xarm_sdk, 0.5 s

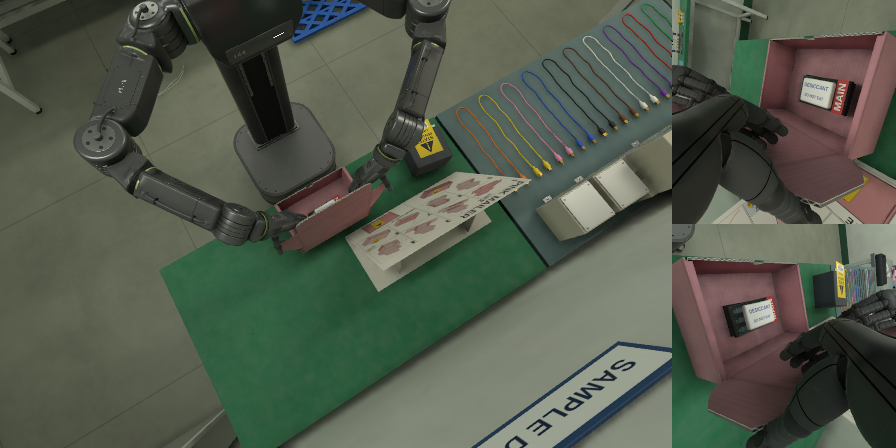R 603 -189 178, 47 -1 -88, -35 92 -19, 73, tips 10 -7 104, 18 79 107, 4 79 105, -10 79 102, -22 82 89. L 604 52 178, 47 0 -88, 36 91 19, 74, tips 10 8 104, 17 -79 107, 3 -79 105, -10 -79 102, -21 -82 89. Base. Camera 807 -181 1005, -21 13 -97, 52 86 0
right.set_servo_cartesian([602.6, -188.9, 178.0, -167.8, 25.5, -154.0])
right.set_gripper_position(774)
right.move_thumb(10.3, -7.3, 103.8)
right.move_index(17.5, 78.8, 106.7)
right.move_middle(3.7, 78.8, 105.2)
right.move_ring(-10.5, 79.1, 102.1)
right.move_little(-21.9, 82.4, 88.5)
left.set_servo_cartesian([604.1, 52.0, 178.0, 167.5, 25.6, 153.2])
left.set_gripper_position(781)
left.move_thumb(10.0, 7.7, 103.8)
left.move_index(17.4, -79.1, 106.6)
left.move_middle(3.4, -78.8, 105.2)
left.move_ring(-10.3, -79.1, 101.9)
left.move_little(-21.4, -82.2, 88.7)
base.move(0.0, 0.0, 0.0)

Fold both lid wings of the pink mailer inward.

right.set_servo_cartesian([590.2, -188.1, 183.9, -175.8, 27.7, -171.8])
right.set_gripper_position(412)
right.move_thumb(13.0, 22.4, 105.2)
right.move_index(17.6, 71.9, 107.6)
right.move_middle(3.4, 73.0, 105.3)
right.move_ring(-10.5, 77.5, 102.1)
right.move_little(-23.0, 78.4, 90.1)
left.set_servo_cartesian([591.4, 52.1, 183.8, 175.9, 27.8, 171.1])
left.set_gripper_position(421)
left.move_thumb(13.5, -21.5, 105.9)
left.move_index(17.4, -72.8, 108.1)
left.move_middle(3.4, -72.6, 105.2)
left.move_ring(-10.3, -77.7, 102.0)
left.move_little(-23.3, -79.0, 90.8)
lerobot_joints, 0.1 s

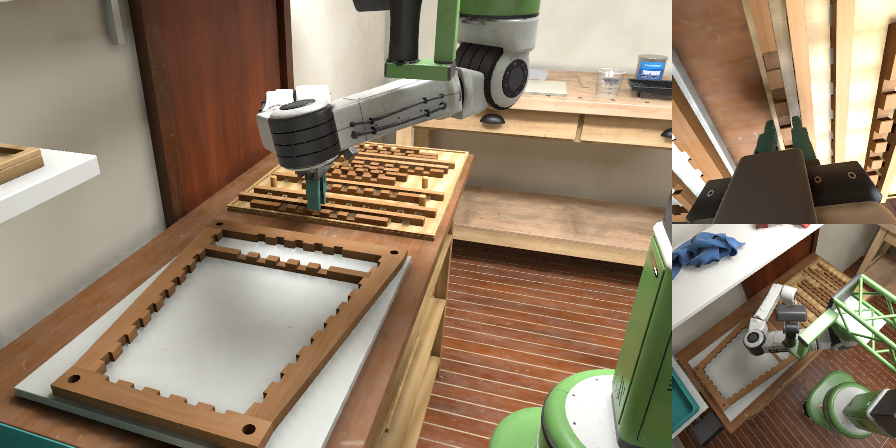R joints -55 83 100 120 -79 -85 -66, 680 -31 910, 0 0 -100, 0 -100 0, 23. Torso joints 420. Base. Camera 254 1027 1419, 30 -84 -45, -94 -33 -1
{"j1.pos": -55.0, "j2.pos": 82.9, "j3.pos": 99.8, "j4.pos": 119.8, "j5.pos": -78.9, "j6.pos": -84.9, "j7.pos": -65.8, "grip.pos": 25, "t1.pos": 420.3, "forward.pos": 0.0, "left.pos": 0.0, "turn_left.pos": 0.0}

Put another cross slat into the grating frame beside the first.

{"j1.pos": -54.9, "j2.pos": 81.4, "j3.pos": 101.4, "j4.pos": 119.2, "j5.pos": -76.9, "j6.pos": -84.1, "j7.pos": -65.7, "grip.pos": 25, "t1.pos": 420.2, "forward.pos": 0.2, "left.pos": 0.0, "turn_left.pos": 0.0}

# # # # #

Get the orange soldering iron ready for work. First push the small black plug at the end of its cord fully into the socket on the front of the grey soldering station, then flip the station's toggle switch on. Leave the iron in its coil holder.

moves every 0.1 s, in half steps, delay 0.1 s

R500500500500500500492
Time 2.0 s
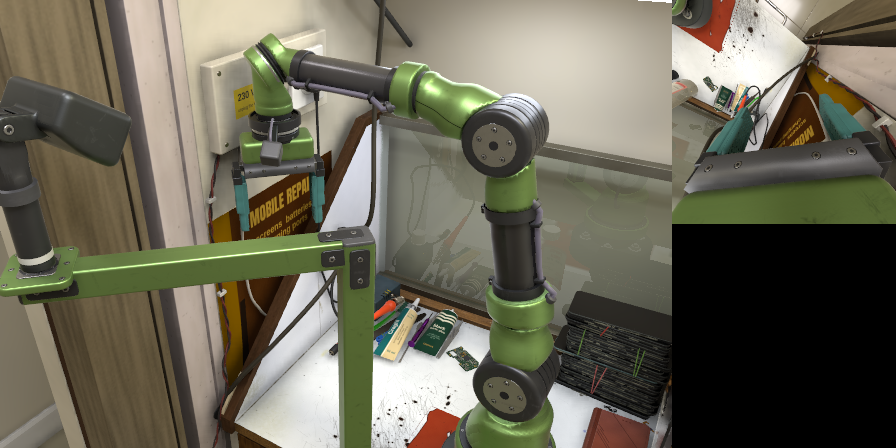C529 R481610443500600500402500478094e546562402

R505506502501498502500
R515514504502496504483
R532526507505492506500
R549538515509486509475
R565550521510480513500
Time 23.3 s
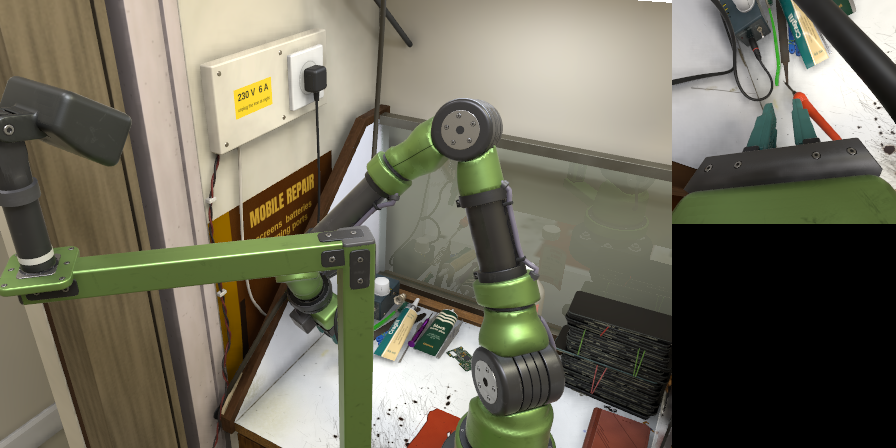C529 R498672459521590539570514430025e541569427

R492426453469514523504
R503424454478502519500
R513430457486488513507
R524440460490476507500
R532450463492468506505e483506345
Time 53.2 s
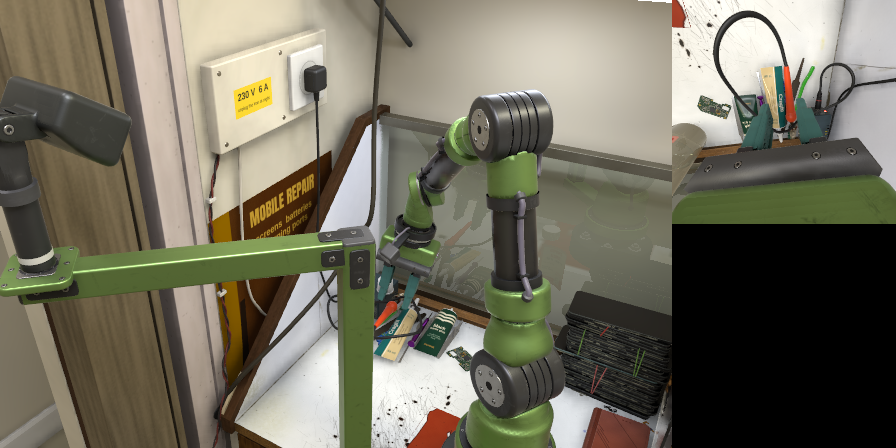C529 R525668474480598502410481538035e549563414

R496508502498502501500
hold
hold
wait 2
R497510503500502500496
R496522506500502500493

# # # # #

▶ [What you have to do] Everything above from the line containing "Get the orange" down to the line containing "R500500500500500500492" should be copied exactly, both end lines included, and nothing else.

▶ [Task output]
Get the orange soldering iron ready for work. First push the small black plug at the end of its cord fully into the socket on the front of the grey soldering station, then flip the station's toggle switch on. Leave the iron in its coil holder.

moves every 0.1 s, in half steps, delay 0.1 s

R500500500500500500492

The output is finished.